The variations across data protection authorities in what they have done so far under GDPR reflects the differences in how each country interprets and enforces the law. “This regulatory uncertainty is particularly challenging for multinational organisations with operations in multiple countries,” according to the DLA Piper report.
Overall, the GDPR fines haven’t been as high as they could have been—but individual fines have been increasing over the past few months. Of the ten highest fines imposed to date, six were penalties from 2020 and one in 2021—earlier this month. The highest in 2020 was the €35.3 million fine German regulators slapped on H&M Hennes in October 2020. The fine in 2021 was also by German regulators, against notebooksbilliger.de for €10.4 million.
Several of the large fines in 2020 were related to security violations. GDPR requires organizations to implement “appropriate” technical and organisational controls to protect the data, and regulators are showing they will call out organizations who fail to do so. Data protection authorities have specified the activities they consider appropriate when establishing penalties—such as monitoring privileged user accounts, monitoring access to, and use of, databases containing personal data; hardening servers to prevent access to administrator accounts; encrypting personal data; using multi-factor authentication to prevent unauthorized access to Internet-facing applications; strict access controls for applications; not storing passwords in plain-text unencrypted files; and logging failed access attempts.

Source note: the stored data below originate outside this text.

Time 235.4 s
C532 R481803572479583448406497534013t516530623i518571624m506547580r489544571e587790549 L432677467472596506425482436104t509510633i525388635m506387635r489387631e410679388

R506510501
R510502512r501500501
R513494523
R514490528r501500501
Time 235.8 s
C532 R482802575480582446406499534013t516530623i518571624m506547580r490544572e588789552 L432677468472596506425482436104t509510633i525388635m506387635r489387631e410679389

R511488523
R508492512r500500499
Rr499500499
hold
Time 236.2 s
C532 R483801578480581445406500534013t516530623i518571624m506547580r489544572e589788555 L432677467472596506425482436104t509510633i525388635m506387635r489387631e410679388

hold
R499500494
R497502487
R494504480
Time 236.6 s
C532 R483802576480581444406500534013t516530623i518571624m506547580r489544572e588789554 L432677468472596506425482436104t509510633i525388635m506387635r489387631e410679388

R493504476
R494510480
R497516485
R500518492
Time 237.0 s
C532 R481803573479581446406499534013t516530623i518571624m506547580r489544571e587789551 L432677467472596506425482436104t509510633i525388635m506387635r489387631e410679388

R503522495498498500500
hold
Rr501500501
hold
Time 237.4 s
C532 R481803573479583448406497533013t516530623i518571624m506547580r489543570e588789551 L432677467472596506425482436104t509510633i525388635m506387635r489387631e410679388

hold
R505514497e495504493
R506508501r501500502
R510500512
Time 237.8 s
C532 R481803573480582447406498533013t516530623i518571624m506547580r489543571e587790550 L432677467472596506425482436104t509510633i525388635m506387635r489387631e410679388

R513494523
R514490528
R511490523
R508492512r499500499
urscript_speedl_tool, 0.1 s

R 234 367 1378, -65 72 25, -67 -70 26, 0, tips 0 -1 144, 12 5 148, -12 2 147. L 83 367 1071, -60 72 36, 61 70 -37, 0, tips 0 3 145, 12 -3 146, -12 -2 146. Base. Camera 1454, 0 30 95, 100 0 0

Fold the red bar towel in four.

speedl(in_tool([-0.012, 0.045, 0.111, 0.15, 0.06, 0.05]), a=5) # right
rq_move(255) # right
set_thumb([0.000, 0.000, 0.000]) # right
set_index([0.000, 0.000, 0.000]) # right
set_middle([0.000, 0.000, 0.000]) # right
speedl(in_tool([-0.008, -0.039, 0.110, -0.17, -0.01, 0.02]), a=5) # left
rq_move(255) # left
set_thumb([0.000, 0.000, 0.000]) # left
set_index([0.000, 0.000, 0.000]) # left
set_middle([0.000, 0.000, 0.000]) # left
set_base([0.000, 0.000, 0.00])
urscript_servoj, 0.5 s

The authorities have not been focusing exclusively on security mistakes leading to data breaches—they have also been actively enforcing the data protection principles, such as transparency, fairness, and lawful basis for processing the data. Enforcement actions have penalized organizations with “overly complex privacy notices and notices deemed to be insufficiently granular, inaccurate or incomplete,” DLA Piper noted in the report.
“For anyone who has had to draft privacy notices, transparency is a conundrum. Include too much detail and it may not be understandable to your audience, breaching GDPR’s transparency principle. Include too little and you risk being sanctioned for providing incomplete or inaccurate information.”

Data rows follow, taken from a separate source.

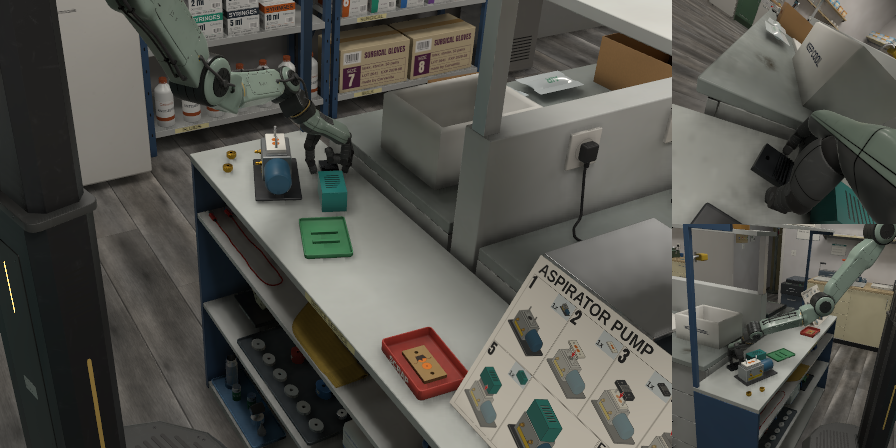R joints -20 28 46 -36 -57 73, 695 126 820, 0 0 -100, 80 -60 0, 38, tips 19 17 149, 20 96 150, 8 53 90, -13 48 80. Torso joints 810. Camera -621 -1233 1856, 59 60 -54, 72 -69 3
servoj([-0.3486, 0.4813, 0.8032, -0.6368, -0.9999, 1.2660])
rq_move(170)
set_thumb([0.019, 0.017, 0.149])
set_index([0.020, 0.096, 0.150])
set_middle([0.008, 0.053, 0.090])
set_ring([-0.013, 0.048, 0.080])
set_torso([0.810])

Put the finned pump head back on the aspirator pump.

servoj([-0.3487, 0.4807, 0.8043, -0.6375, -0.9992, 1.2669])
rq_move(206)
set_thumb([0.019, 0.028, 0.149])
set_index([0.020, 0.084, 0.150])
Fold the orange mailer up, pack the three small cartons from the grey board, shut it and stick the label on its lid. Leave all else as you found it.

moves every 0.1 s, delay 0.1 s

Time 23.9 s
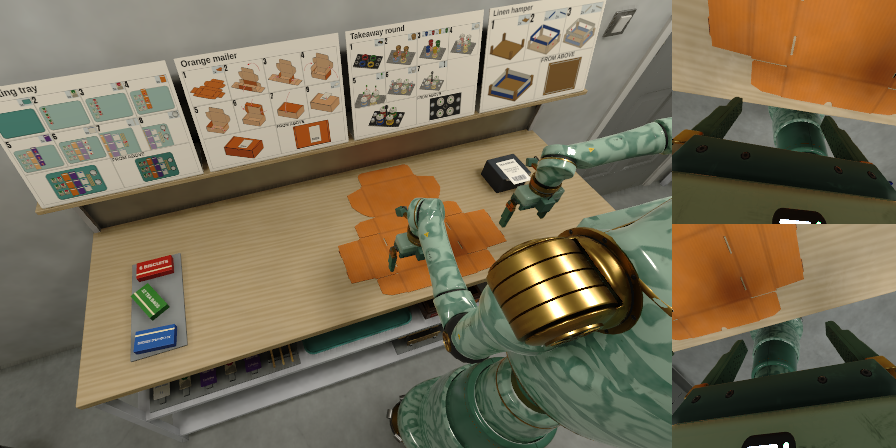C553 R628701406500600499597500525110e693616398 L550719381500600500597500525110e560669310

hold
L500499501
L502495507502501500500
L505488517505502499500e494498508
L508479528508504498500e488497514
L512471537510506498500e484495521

One of the reasons the fines haven’t been near the maximum amount possible under the law may be tied to some uncertainties on how fines should be assessed, according to DLA Piper’s report. While the common interpretation is that fines should be assessed against the organization’s total global revenue, “legally binding articles” of GDPR appear to limit the assessment of fines to just the revenue of the specific entity within the organization responsible for violating GDPR. There is also ongoing discussion whether fines for violations that affect integrity and confidentiality of data are capped to a lower (2 percent) amount than those for security violations.
“The many open legal questions and uncertainties in the interpretation and application of GDPR perhaps explain, in part, why the fines imposed to date by supervisory authorities have been at the lower end of the scale of potential maximum fines,” DLA Piper’s report noted.
Regulators have the ability to suspend data transfers altogether when they are considered unlawful—or to delete data collected unlawfully. This authority hasn’t been used much yet, but it may have more of an impact on how organizations process and handle data than just fines.